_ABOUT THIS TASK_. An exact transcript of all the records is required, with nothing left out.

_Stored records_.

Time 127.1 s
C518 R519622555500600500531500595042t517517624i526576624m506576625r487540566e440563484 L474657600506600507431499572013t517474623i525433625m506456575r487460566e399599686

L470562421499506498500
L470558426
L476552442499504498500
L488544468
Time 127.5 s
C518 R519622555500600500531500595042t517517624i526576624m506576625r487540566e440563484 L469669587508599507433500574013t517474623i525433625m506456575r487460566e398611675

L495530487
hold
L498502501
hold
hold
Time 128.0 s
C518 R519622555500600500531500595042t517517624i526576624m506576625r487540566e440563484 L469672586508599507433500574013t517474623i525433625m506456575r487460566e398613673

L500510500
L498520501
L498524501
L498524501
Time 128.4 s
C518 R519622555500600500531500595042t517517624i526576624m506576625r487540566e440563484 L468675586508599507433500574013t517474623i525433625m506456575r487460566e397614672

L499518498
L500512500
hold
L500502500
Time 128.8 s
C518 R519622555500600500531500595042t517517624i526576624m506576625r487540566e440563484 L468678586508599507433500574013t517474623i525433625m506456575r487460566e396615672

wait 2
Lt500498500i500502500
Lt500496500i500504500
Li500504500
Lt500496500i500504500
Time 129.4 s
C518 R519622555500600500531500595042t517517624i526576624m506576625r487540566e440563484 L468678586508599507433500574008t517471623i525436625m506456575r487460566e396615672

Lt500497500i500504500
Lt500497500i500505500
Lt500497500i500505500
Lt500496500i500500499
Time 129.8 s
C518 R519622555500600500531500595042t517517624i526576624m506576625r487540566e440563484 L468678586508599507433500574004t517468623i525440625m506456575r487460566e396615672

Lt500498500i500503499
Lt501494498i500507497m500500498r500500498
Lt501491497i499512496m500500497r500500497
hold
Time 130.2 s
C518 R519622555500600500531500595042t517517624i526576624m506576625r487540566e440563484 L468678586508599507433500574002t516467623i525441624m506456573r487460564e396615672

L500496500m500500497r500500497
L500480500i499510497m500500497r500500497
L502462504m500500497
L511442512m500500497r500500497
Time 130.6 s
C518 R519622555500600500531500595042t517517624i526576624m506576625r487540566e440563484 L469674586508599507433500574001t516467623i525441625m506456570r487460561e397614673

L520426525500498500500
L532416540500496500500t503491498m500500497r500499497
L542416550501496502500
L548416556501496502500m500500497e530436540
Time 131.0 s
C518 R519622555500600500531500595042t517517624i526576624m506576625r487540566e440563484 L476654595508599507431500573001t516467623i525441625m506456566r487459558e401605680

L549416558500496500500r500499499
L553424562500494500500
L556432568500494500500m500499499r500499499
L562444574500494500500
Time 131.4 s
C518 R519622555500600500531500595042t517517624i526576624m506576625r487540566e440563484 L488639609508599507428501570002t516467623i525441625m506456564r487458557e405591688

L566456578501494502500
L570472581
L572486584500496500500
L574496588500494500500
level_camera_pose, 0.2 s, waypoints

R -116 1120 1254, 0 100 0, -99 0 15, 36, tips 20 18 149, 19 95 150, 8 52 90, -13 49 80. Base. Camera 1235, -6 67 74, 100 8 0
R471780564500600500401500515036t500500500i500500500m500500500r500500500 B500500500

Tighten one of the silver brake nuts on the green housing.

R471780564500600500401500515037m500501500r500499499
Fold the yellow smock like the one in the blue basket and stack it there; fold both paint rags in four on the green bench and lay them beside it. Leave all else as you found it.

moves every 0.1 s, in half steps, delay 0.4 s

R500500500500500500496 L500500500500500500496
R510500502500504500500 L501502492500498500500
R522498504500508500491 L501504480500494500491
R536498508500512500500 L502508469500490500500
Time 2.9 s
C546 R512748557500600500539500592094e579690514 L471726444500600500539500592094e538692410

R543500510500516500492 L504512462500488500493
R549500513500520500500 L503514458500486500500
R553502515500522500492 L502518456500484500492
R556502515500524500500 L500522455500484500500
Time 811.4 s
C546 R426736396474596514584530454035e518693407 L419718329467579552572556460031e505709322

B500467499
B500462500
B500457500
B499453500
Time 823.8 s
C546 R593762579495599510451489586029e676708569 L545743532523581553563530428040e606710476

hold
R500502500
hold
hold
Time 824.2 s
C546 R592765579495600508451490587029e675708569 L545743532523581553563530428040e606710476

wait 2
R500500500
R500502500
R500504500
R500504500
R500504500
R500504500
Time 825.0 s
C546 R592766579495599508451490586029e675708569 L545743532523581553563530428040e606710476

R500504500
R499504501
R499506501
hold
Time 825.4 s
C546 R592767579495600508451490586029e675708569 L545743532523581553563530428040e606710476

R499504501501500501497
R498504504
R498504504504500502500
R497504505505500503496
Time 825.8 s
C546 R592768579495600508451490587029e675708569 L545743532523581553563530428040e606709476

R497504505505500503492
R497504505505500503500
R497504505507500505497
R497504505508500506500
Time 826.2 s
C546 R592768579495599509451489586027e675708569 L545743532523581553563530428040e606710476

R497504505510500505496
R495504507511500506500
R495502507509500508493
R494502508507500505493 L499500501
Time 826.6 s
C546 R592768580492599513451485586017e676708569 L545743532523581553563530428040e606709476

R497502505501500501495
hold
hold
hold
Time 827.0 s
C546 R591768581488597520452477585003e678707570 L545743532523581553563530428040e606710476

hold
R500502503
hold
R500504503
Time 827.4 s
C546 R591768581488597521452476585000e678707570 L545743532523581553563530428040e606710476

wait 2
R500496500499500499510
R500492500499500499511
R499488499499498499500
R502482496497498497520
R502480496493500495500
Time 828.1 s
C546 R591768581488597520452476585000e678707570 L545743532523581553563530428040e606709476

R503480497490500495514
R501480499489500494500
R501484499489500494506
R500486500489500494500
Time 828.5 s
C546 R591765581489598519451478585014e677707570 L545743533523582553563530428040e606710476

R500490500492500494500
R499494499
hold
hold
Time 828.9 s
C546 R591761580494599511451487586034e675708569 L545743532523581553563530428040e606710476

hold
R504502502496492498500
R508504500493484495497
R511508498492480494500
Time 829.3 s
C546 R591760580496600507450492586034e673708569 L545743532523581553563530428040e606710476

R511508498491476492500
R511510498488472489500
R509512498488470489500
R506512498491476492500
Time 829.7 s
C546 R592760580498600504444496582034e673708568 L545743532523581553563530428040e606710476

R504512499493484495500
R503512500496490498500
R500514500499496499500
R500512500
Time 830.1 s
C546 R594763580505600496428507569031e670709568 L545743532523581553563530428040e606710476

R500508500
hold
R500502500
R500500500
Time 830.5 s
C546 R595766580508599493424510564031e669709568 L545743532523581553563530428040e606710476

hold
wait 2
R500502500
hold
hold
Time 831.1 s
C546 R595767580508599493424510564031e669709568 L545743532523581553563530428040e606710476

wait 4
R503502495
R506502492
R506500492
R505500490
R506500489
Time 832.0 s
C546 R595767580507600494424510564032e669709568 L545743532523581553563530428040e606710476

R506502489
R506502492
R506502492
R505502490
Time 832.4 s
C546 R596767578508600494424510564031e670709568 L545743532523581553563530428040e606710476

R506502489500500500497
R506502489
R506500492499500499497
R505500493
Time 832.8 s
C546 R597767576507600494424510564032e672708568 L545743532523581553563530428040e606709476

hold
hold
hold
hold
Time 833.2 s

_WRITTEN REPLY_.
Time 127.1 s
C518 R519622555500600500531500595042t517517624i526576624m506576625r487540566e440563484 L474657600506600507431499572013t517474623i525433625m506456575r487460566e399599686

L470562421499506498500
L470558426
L476552442499504498500
L488544468
Time 127.5 s
C518 R519622555500600500531500595042t517517624i526576624m506576625r487540566e440563484 L469669587508599507433500574013t517474623i525433625m506456575r487460566e398611675

L495530487
hold
L498502501
hold
hold
Time 128.0 s
C518 R519622555500600500531500595042t517517624i526576624m506576625r487540566e440563484 L469672586508599507433500574013t517474623i525433625m506456575r487460566e398613673

L500510500
L498520501
L498524501
L498524501
Time 128.4 s
C518 R519622555500600500531500595042t517517624i526576624m506576625r487540566e440563484 L468675586508599507433500574013t517474623i525433625m506456575r487460566e397614672

L499518498
L500512500
hold
L500502500
Time 128.8 s
C518 R519622555500600500531500595042t517517624i526576624m506576625r487540566e440563484 L468678586508599507433500574013t517474623i525433625m506456575r487460566e396615672

wait 2
Lt500498500i500502500
Lt500496500i500504500
Li500504500
Lt500496500i500504500
Time 129.4 s
C518 R519622555500600500531500595042t517517624i526576624m506576625r487540566e440563484 L468678586508599507433500574008t517471623i525436625m506456575r487460566e396615672

Lt500497500i500504500
Lt500497500i500505500
Lt500497500i500505500
Lt500496500i500500499
Time 129.8 s
C518 R519622555500600500531500595042t517517624i526576624m506576625r487540566e440563484 L468678586508599507433500574004t517468623i525440625m506456575r487460566e396615672

Lt500498500i500503499
Lt501494498i500507497m500500498r500500498
Lt501491497i499512496m500500497r500500497
hold
Time 130.2 s
C518 R519622555500600500531500595042t517517624i526576624m506576625r487540566e440563484 L468678586508599507433500574002t516467623i525441624m506456573r487460564e396615672

L500496500m500500497r500500497
L500480500i499510497m500500497r500500497
L502462504m500500497
L511442512m500500497r500500497
Time 130.6 s
C518 R519622555500600500531500595042t517517624i526576624m506576625r487540566e440563484 L469674586508599507433500574001t516467623i525441625m506456570r487460561e397614673

L520426525500498500500
L532416540500496500500t503491498m500500497r500499497
L542416550501496502500
L548416556501496502500m500500497e530436540
Time 131.0 s
C518 R519622555500600500531500595042t517517624i526576624m506576625r487540566e440563484 L476654595508599507431500573001t516467623i525441625m506456566r487459558e401605680

L549416558500496500500r500499499
L553424562500494500500
L556432568500494500500m500499499r500499499
L562444574500494500500
Time 131.4 s
C518 R519622555500600500531500595042t517517624i526576624m506576625r487540566e440563484 L488639609508599507428501570002t516467623i525441625m506456564r487458557e405591688

L566456578501494502500
L570472581
L572486584500496500500
L574496588500494500500
level_camera_pose, 0.2 s, waypoints

R -116 1120 1254, 0 100 0, -99 0 15, 36, tips 20 18 149, 19 95 150, 8 52 90, -13 49 80. Base. Camera 1235, -6 67 74, 100 8 0
R471780564500600500401500515036t500500500i500500500m500500500r500500500 B500500500

Tighten one of the silver brake nuts on the green housing.

R471780564500600500401500515037m500501500r500499499
Fold the yellow smock like the one in the blue basket and stack it there; fold both paint rags in four on the green bench and lay them beside it. Leave all else as you found it.

moves every 0.1 s, in half steps, delay 0.4 s

R500500500500500500496 L500500500500500500496
R510500502500504500500 L501502492500498500500
R522498504500508500491 L501504480500494500491
R536498508500512500500 L502508469500490500500
Time 2.9 s
C546 R512748557500600500539500592094e579690514 L471726444500600500539500592094e538692410

R543500510500516500492 L504512462500488500493
R549500513500520500500 L503514458500486500500
R553502515500522500492 L502518456500484500492
R556502515500524500500 L500522455500484500500
Time 811.4 s
C546 R426736396474596514584530454035e518693407 L419718329467579552572556460031e505709322

B500467499
B500462500
B500457500
B499453500
Time 823.8 s
C546 R593762579495599510451489586029e676708569 L545743532523581553563530428040e606710476

hold
R500502500
hold
hold
Time 824.2 s
C546 R592765579495600508451490587029e675708569 L545743532523581553563530428040e606710476

wait 2
R500500500
R500502500
R500504500
R500504500
R500504500
R500504500
Time 825.0 s
C546 R592766579495599508451490586029e675708569 L545743532523581553563530428040e606710476

R500504500
R499504501
R499506501
hold
Time 825.4 s
C546 R592767579495600508451490586029e675708569 L545743532523581553563530428040e606710476

R499504501501500501497
R498504504
R498504504504500502500
R497504505505500503496
Time 825.8 s
C546 R592768579495600508451490587029e675708569 L545743532523581553563530428040e606709476

R497504505505500503492
R497504505505500503500
R497504505507500505497
R497504505508500506500
Time 826.2 s
C546 R592768579495599509451489586027e675708569 L545743532523581553563530428040e606710476

R497504505510500505496
R495504507511500506500
R495502507509500508493
R494502508507500505493 L499500501
Time 826.6 s
C546 R592768580492599513451485586017e676708569 L545743532523581553563530428040e606709476

R497502505501500501495
hold
hold
hold
Time 827.0 s
C546 R591768581488597520452477585003e678707570 L545743532523581553563530428040e606710476

hold
R500502503
hold
R500504503
Time 827.4 s
C546 R591768581488597521452476585000e678707570 L545743532523581553563530428040e606710476

wait 2
R500496500499500499510
R500492500499500499511
R499488499499498499500
R502482496497498497520
R502480496493500495500
Time 828.1 s
C546 R591768581488597520452476585000e678707570 L545743532523581553563530428040e606709476

R503480497490500495514
R501480499489500494500
R501484499489500494506
R500486500489500494500
Time 828.5 s
C546 R591765581489598519451478585014e677707570 L545743533523582553563530428040e606710476

R500490500492500494500
R499494499
hold
hold
Time 828.9 s
C546 R591761580494599511451487586034e675708569 L545743532523581553563530428040e606710476

hold
R504502502496492498500
R508504500493484495497
R511508498492480494500
Time 829.3 s
C546 R591760580496600507450492586034e673708569 L545743532523581553563530428040e606710476

R511508498491476492500
R511510498488472489500
R509512498488470489500
R506512498491476492500
Time 829.7 s
C546 R592760580498600504444496582034e673708568 L545743532523581553563530428040e606710476

R504512499493484495500
R503512500496490498500
R500514500499496499500
R500512500
Time 830.1 s
C546 R594763580505600496428507569031e670709568 L545743532523581553563530428040e606710476

R500508500
hold
R500502500
R500500500
Time 830.5 s
C546 R595766580508599493424510564031e669709568 L545743532523581553563530428040e606710476

hold
wait 2
R500502500
hold
hold
Time 831.1 s
C546 R595767580508599493424510564031e669709568 L545743532523581553563530428040e606710476

wait 4
R503502495
R506502492
R506500492
R505500490
R506500489
Time 832.0 s
C546 R595767580507600494424510564032e669709568 L545743532523581553563530428040e606710476

R506502489
R506502492
R506502492
R505502490
Time 832.4 s
C546 R596767578508600494424510564031e670709568 L545743532523581553563530428040e606710476

R506502489500500500497
R506502489
R506500492499500499497
R505500493
Time 832.8 s
C546 R597767576507600494424510564032e672708568 L545743532523581553563530428040e606709476

hold
hold
hold
hold
Time 833.2 s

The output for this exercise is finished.